Any adult lucky to be a small boy when the Star Wars Trilogy hit the screens in the late 1970s and early 80s will remember Endor. Dizzying pursuits on hover-bikes through the forest of Endor left an indelible mark on mine and many a schoolboy’s imagination. Of course, all of it was conceived in the mind of George Lucas. It was his brainchild. Or so we presumed. For years I harboured that belief. Lucas could visualise worlds few others were privy to. Little did I know then that George Lucas was a native of California and likely familiar with the tall trees of Northern California. The realisation that Endor was nature’s brainchild and not his, that his inspiration was mine to share, was a consolation.

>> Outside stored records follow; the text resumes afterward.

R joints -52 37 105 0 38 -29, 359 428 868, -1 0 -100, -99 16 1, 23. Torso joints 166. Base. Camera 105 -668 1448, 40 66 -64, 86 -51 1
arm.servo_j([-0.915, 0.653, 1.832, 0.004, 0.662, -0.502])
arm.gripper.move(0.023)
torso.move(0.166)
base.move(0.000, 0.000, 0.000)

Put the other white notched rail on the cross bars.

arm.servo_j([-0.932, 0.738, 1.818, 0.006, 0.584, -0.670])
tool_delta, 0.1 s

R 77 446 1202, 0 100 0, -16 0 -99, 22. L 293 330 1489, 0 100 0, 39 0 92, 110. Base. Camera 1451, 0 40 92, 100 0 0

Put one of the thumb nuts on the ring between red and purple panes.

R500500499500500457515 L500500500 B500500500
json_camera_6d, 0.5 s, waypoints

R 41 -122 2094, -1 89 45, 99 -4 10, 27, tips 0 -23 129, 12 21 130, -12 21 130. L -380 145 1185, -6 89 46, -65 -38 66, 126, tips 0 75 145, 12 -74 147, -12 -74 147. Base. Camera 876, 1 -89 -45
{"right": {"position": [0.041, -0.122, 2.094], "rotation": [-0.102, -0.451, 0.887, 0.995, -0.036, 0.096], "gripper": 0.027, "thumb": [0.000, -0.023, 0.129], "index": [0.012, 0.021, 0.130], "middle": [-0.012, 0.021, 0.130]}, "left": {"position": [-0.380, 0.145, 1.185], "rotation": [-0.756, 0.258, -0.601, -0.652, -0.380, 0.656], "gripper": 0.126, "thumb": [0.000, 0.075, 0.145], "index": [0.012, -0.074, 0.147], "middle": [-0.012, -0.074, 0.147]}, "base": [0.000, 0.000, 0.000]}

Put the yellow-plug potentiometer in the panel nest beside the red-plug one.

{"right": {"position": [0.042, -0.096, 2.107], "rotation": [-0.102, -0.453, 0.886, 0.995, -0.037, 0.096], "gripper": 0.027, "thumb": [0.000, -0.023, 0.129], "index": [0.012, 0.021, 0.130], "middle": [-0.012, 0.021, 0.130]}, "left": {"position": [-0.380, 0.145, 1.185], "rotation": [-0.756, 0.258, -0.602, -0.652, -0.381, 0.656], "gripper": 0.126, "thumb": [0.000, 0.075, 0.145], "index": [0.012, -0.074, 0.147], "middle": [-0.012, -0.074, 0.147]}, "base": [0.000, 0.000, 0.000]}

Kids measuring tree girth, Stout Grove, Jedediah Smith State Park

I knew there and then that evening as I glided along that timber road in a dream-like state some things were worth the effort of living for, if only to see repeatedly for the first time. Why the coastal redwoods can stake a claim – not that they care to – to being a bona fide wonder of the natural world was borne witness the following morn when in the hallowed light of a California day I looked upon those trunks again for the first time. When I thought that was merely coincidence, i stayed again at Jedediah Smith state park and this time paid a king’s ransom to pitch up inches from the base of a young redwood. On the third morning since first laying eyes on the world’s gentle giants, crawling out of that tent I gazed again in the same resplendent light and once again craned my neck to breaking point, jaw slacked both in incredulity and paralyzed joy, only to see the mighty redwood again for the first time.